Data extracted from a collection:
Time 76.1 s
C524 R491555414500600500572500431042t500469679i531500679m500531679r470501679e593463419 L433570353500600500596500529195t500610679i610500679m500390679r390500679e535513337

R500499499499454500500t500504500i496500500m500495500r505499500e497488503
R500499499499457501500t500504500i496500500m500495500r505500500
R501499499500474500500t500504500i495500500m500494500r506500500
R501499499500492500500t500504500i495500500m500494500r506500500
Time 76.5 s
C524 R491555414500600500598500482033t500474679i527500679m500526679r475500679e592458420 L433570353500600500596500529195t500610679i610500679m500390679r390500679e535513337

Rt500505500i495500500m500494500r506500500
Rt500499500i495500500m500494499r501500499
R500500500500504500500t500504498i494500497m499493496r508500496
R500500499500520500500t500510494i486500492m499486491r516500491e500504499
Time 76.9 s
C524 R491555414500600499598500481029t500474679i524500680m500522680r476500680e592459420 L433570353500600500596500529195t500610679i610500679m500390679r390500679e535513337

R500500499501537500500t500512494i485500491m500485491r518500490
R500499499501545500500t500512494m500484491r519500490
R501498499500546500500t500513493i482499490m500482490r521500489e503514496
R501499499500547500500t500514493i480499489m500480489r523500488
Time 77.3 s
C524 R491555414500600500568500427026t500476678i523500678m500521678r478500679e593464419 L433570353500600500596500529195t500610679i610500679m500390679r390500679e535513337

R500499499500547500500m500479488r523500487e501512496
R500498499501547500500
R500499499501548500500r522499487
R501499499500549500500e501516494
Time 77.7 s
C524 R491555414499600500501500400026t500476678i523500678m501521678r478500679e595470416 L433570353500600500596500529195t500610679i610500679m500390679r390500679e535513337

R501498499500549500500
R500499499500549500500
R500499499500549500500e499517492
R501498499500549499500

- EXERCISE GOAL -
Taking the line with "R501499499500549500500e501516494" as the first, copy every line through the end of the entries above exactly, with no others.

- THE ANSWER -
R501499499500549500500e501516494
Time 77.7 s
C524 R491555414499600500501500400026t500476678i523500678m501521678r478500679e595470416 L433570353500600500596500529195t500610679i610500679m500390679r390500679e535513337

R501498499500549500500
R500499499500549500500
R500499499500549500500e499517492
R501498499500549499500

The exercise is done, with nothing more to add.